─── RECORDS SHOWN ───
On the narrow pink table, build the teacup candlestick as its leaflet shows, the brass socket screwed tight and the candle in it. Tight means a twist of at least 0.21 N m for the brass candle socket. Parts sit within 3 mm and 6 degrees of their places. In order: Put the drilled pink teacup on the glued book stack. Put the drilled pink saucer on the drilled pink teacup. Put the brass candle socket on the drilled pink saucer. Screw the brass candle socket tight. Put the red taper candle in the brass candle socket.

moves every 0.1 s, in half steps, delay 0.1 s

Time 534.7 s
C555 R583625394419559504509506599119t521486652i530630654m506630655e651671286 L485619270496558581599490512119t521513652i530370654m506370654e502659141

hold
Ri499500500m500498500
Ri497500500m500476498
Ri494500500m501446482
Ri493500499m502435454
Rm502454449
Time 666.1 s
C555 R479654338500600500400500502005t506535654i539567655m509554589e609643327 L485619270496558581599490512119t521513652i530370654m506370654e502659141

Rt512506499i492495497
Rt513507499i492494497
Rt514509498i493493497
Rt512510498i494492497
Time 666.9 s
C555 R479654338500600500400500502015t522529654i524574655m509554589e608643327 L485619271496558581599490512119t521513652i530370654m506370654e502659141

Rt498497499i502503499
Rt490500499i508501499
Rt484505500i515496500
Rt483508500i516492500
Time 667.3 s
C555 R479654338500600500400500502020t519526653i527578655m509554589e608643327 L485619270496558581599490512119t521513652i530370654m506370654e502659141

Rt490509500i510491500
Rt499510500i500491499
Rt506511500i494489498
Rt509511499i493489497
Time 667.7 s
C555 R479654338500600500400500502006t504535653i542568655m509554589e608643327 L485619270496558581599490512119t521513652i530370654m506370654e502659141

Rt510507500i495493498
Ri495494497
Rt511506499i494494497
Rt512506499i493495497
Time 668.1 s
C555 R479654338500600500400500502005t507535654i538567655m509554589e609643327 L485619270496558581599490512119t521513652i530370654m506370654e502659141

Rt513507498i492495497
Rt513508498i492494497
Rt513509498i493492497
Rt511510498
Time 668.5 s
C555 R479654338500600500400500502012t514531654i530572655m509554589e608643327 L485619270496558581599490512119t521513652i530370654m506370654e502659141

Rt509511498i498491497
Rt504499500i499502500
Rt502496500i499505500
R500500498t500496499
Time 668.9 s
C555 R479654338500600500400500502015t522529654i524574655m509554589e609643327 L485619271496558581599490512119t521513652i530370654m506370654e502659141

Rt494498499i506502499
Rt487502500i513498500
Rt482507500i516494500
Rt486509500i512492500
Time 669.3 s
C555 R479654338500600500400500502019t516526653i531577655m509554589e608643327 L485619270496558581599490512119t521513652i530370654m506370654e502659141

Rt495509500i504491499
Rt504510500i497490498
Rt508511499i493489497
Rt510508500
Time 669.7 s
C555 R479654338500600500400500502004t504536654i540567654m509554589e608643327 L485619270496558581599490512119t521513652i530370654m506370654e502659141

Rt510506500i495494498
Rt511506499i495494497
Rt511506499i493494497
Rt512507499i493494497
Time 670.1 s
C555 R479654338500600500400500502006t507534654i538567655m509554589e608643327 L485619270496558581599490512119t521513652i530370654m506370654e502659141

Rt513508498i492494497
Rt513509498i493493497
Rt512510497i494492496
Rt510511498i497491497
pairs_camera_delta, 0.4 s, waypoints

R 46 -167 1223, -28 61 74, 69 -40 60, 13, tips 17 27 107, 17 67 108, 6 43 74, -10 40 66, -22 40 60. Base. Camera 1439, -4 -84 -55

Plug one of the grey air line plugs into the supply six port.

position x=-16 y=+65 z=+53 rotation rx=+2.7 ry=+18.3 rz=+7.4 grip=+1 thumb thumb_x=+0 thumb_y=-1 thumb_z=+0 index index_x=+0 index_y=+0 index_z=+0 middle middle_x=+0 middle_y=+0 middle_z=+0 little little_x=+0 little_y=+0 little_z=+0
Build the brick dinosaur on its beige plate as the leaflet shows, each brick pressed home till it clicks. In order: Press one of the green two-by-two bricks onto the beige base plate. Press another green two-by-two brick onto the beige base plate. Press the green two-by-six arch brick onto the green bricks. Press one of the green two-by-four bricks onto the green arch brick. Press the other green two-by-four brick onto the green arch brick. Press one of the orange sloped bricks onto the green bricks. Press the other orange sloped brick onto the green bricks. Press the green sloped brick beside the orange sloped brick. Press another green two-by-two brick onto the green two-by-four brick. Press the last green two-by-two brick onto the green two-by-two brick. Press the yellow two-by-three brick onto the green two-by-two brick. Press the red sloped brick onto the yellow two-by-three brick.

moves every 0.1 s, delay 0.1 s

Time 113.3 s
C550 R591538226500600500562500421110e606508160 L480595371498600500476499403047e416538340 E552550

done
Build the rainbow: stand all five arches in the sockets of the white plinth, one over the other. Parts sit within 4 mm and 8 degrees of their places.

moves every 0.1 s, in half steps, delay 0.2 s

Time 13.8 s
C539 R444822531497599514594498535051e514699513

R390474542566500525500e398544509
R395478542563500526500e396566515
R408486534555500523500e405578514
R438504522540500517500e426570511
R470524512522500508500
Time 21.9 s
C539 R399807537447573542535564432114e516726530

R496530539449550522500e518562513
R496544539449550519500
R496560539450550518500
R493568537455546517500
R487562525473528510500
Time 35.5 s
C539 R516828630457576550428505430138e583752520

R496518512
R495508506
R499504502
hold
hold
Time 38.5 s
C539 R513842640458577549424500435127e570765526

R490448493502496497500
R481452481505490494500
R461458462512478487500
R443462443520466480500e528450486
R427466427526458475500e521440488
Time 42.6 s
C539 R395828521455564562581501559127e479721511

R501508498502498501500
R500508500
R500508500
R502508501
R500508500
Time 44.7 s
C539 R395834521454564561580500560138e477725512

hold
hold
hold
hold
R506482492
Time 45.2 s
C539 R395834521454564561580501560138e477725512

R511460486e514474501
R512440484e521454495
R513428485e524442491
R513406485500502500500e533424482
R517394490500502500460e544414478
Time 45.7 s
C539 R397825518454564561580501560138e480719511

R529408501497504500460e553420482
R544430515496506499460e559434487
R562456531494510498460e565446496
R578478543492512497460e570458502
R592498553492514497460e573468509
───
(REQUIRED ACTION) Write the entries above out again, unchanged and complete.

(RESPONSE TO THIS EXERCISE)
On the narrow pink table, build the teacup candlestick as its leaflet shows, the brass socket screwed tight and the candle in it. Tight means a twist of at least 0.21 N m for the brass candle socket. Parts sit within 3 mm and 6 degrees of their places. In order: Put the drilled pink teacup on the glued book stack. Put the drilled pink saucer on the drilled pink teacup. Put the brass candle socket on the drilled pink saucer. Screw the brass candle socket tight. Put the red taper candle in the brass candle socket.

moves every 0.1 s, in half steps, delay 0.1 s

Time 534.7 s
C555 R583625394419559504509506599119t521486652i530630654m506630655e651671286 L485619270496558581599490512119t521513652i530370654m506370654e502659141

hold
Ri499500500m500498500
Ri497500500m500476498
Ri494500500m501446482
Ri493500499m502435454
Rm502454449
Time 666.1 s
C555 R479654338500600500400500502005t506535654i539567655m509554589e609643327 L485619270496558581599490512119t521513652i530370654m506370654e502659141

Rt512506499i492495497
Rt513507499i492494497
Rt514509498i493493497
Rt512510498i494492497
Time 666.9 s
C555 R479654338500600500400500502015t522529654i524574655m509554589e608643327 L485619271496558581599490512119t521513652i530370654m506370654e502659141

Rt498497499i502503499
Rt490500499i508501499
Rt484505500i515496500
Rt483508500i516492500
Time 667.3 s
C555 R479654338500600500400500502020t519526653i527578655m509554589e608643327 L485619270496558581599490512119t521513652i530370654m506370654e502659141

Rt490509500i510491500
Rt499510500i500491499
Rt506511500i494489498
Rt509511499i493489497
Time 667.7 s
C555 R479654338500600500400500502006t504535653i542568655m509554589e608643327 L485619270496558581599490512119t521513652i530370654m506370654e502659141

Rt510507500i495493498
Ri495494497
Rt511506499i494494497
Rt512506499i493495497
Time 668.1 s
C555 R479654338500600500400500502005t507535654i538567655m509554589e609643327 L485619270496558581599490512119t521513652i530370654m506370654e502659141

Rt513507498i492495497
Rt513508498i492494497
Rt513509498i493492497
Rt511510498
Time 668.5 s
C555 R479654338500600500400500502012t514531654i530572655m509554589e608643327 L485619270496558581599490512119t521513652i530370654m506370654e502659141

Rt509511498i498491497
Rt504499500i499502500
Rt502496500i499505500
R500500498t500496499
Time 668.9 s
C555 R479654338500600500400500502015t522529654i524574655m509554589e609643327 L485619271496558581599490512119t521513652i530370654m506370654e502659141

Rt494498499i506502499
Rt487502500i513498500
Rt482507500i516494500
Rt486509500i512492500
Time 669.3 s
C555 R479654338500600500400500502019t516526653i531577655m509554589e608643327 L485619270496558581599490512119t521513652i530370654m506370654e502659141

Rt495509500i504491499
Rt504510500i497490498
Rt508511499i493489497
Rt510508500
Time 669.7 s
C555 R479654338500600500400500502004t504536654i540567654m509554589e608643327 L485619270496558581599490512119t521513652i530370654m506370654e502659141

Rt510506500i495494498
Rt511506499i495494497
Rt511506499i493494497
Rt512507499i493494497
Time 670.1 s
C555 R479654338500600500400500502006t507534654i538567655m509554589e608643327 L485619270496558581599490512119t521513652i530370654m506370654e502659141

Rt513508498i492494497
Rt513509498i493493497
Rt512510497i494492496
Rt510511498i497491497
pairs_camera_delta, 0.4 s, waypoints

R 46 -167 1223, -28 61 74, 69 -40 60, 13, tips 17 27 107, 17 67 108, 6 43 74, -10 40 66, -22 40 60. Base. Camera 1439, -4 -84 -55

Plug one of the grey air line plugs into the supply six port.

position x=-16 y=+65 z=+53 rotation rx=+2.7 ry=+18.3 rz=+7.4 grip=+1 thumb thumb_x=+0 thumb_y=-1 thumb_z=+0 index index_x=+0 index_y=+0 index_z=+0 middle middle_x=+0 middle_y=+0 middle_z=+0 little little_x=+0 little_y=+0 little_z=+0
Build the brick dinosaur on its beige plate as the leaflet shows, each brick pressed home till it clicks. In order: Press one of the green two-by-two bricks onto the beige base plate. Press another green two-by-two brick onto the beige base plate. Press the green two-by-six arch brick onto the green bricks. Press one of the green two-by-four bricks onto the green arch brick. Press the other green two-by-four brick onto the green arch brick. Press one of the orange sloped bricks onto the green bricks. Press the other orange sloped brick onto the green bricks. Press the green sloped brick beside the orange sloped brick. Press another green two-by-two brick onto the green two-by-four brick. Press the last green two-by-two brick onto the green two-by-two brick. Press the yellow two-by-three brick onto the green two-by-two brick. Press the red sloped brick onto the yellow two-by-three brick.

moves every 0.1 s, delay 0.1 s

Time 113.3 s
C550 R591538226500600500562500421110e606508160 L480595371498600500476499403047e416538340 E552550

done
Build the rainbow: stand all five arches in the sockets of the white plinth, one over the other. Parts sit within 4 mm and 8 degrees of their places.

moves every 0.1 s, in half steps, delay 0.2 s

Time 13.8 s
C539 R444822531497599514594498535051e514699513

R390474542566500525500e398544509
R395478542563500526500e396566515
R408486534555500523500e405578514
R438504522540500517500e426570511
R470524512522500508500
Time 21.9 s
C539 R399807537447573542535564432114e516726530

R496530539449550522500e518562513
R496544539449550519500
R496560539450550518500
R493568537455546517500
R487562525473528510500
Time 35.5 s
C539 R516828630457576550428505430138e583752520

R496518512
R495508506
R499504502
hold
hold
Time 38.5 s
C539 R513842640458577549424500435127e570765526

R490448493502496497500
R481452481505490494500
R461458462512478487500
R443462443520466480500e528450486
R427466427526458475500e521440488
Time 42.6 s
C539 R395828521455564562581501559127e479721511

R501508498502498501500
R500508500
R500508500
R502508501
R500508500
Time 44.7 s
C539 R395834521454564561580500560138e477725512

hold
hold
hold
hold
R506482492
Time 45.2 s
C539 R395834521454564561580501560138e477725512

R511460486e514474501
R512440484e521454495
R513428485e524442491
R513406485500502500500e533424482
R517394490500502500460e544414478
Time 45.7 s
C539 R397825518454564561580501560138e480719511

R529408501497504500460e553420482
R544430515496506499460e559434487
R562456531494510498460e565446496
R578478543492512497460e570458502
R592498553492514497460e573468509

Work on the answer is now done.